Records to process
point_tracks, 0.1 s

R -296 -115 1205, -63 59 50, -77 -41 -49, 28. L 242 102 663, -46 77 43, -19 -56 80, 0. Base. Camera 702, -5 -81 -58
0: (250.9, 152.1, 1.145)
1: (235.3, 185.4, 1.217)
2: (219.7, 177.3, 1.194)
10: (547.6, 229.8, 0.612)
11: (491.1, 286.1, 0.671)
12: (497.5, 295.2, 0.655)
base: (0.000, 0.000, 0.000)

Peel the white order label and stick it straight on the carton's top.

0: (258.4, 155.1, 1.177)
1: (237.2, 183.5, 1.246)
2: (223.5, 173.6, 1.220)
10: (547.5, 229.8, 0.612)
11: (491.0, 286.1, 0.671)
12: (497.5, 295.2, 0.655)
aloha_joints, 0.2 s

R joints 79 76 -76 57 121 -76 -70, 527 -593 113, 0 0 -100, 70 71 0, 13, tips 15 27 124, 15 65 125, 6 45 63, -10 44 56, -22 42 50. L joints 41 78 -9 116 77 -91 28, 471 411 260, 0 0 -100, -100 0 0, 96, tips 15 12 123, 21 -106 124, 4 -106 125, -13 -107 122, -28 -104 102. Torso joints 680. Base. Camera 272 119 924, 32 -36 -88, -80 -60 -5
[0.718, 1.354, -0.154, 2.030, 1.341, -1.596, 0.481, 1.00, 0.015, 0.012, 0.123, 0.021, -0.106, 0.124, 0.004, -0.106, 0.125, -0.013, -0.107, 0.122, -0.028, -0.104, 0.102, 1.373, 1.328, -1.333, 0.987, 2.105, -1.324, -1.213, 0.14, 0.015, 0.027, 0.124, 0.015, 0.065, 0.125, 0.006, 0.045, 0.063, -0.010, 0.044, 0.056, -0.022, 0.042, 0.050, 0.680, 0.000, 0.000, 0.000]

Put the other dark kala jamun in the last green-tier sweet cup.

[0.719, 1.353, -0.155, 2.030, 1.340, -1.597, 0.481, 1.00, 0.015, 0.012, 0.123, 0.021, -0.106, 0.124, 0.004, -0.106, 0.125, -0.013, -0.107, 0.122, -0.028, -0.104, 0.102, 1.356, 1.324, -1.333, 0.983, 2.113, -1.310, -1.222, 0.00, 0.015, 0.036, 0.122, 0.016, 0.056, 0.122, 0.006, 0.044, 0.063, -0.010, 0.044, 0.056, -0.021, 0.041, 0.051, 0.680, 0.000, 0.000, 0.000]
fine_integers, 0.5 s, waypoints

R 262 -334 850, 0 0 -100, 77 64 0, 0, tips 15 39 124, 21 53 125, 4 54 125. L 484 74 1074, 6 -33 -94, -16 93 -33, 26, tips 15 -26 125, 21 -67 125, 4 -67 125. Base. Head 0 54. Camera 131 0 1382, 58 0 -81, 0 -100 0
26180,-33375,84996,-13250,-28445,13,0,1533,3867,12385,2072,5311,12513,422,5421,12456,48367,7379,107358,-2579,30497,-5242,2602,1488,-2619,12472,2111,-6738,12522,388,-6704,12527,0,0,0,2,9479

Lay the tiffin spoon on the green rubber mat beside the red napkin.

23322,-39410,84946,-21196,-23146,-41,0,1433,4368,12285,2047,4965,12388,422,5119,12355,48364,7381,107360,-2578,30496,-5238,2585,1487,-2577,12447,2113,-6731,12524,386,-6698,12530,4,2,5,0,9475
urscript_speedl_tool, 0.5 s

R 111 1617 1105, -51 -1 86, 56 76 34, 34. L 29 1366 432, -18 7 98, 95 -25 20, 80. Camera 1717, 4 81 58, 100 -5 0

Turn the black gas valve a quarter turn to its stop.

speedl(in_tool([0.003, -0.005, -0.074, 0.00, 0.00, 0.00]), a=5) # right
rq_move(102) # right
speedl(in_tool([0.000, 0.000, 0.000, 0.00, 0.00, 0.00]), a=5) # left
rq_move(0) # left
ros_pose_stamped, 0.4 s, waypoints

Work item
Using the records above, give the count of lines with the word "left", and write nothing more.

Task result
2